The lead author of the study, Dr. Keir Philip, a clinical research fellow at the National Heart and Lung Institute of Imperial College, commenting on the findings of the trial said: “ Our study suggests that the improvements in symptoms experienced by participants, resulted from both practical breathing techniques learnt. It suggests that arts-in-health interventions can be effective tools for carefully selected participants, especially when successfully integrated with clinical services.”

The ENO breathe programme involved doctors from Imperial College Healthcare NHS Trust and aims at improving the wellbeing of patients who have been experiencing persistent breathlessness due to long-COVID. The programme is free for people residing in London and elsewhere in England since September 2020.

The entire programme spans six weeks and is delivered online. It starts with a one-to-one session followed by a once-weekly group session along with other online resources throughout the programme. Reportedly, over 1,000 people have accessed it online so far.

The researcher also found that participants who attended all the sessions saw improvement in a broad range of respiratory problems along with anxiety and also saw an overall improvement in quality of life.

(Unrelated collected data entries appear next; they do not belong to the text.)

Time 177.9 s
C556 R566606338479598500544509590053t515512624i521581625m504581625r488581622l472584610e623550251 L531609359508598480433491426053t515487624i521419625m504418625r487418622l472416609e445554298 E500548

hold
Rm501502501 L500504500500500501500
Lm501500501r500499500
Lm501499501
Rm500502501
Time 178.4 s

Around 40% of the participants attending all the sessions achieved a 5 point improvement in the mental component in comparison to 17% of those who received the usual care.

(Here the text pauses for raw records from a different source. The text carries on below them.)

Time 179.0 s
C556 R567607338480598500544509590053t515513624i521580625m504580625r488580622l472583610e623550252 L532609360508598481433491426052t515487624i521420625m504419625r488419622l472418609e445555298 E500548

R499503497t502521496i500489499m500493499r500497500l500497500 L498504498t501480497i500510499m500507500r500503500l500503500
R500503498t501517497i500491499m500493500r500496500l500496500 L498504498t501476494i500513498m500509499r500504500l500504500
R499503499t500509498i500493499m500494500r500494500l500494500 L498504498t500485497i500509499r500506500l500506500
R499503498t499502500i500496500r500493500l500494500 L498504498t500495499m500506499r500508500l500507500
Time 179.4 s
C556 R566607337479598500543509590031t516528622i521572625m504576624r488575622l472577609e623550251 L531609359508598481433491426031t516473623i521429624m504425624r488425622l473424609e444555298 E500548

Explaining the importance of a social programme to show its impact on clinical paradigms, James Sanderson, chief executive of NASP (National Academy for Social Prescribing), commented :“ It is exciting to see clinical evidence published which demonstrates the effectiveness of a social prescribing programme--ENO’s ‘Breathe’ classes are improving the lives of hundreds of people living with long COVID.”

The study divided the participants into two groups—one contained 74 people who took part in the six-week ENO programme and the other consisting of 76 people as control group who were on their usual care. However, after six weeks the control group were also offered to take part in the ENO programme.